Using Twitter this week, has made me want to use it to my advantage to help spread the word about such a horrible disease. I am only 31 and I have been in the situation where a Doctor takes one look at you and says, ‘You are only 31, I think its a red herring, if it’s anything else I will eat my hat’. And now look at the position I’m in. Doctors need to stop using statistics so much and realise Cancer can happen to anyone at any age. This isn’t to scare monger anyone but if you have any symptoms go to your Doctor get them checked out, it may be nothing but the earlier a potential problem is found, it can be treated.
On a top note to finish the week, Stuart and I are off to Elstree Studios tomorrow to watch Dancing On Ice the TV Show being filmed live to the nation!! How #amazeballs is that!! I am soo excited as I used to be a competitive Ice Skater quite a few years ago.

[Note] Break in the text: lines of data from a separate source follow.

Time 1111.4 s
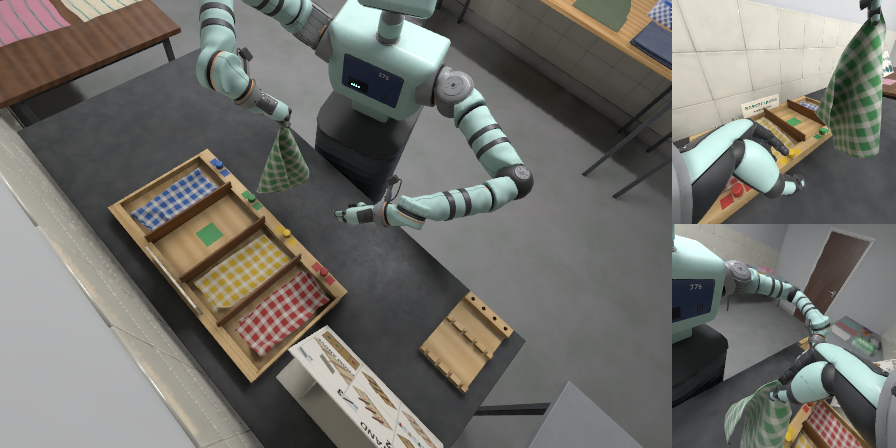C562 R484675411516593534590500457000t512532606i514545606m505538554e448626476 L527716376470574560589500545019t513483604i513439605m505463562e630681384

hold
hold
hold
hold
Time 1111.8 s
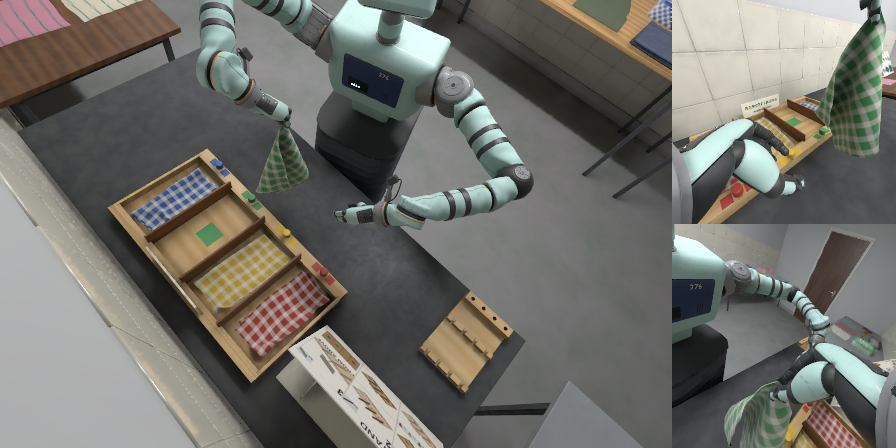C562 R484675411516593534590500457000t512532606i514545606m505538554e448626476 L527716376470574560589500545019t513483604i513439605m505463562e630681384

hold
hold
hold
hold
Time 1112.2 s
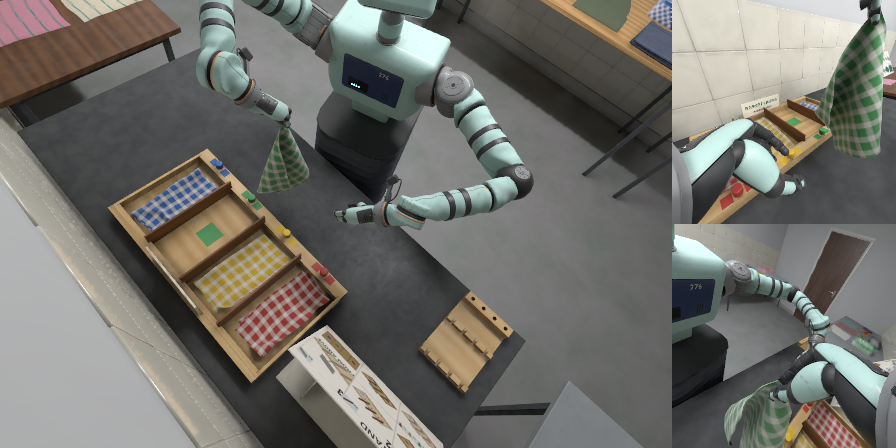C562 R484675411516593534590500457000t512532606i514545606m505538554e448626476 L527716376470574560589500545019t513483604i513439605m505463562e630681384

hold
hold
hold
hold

My plan is to wear a pink wig so I stand out in audience!! UPDATE it has to be a purple wig as the shop doesn’t have a nice pink one!! Lol 🙂
Thank you to everyone on here, Twitter and Facebook for all the support you are giving me, it really helps to keep me going and I will try and respond to you all as best I can. #positivity #hope #cancersucks
To my Family and Friends, who I am incredibly blessed with..I love you more than words can say and together we will fight this until the end!!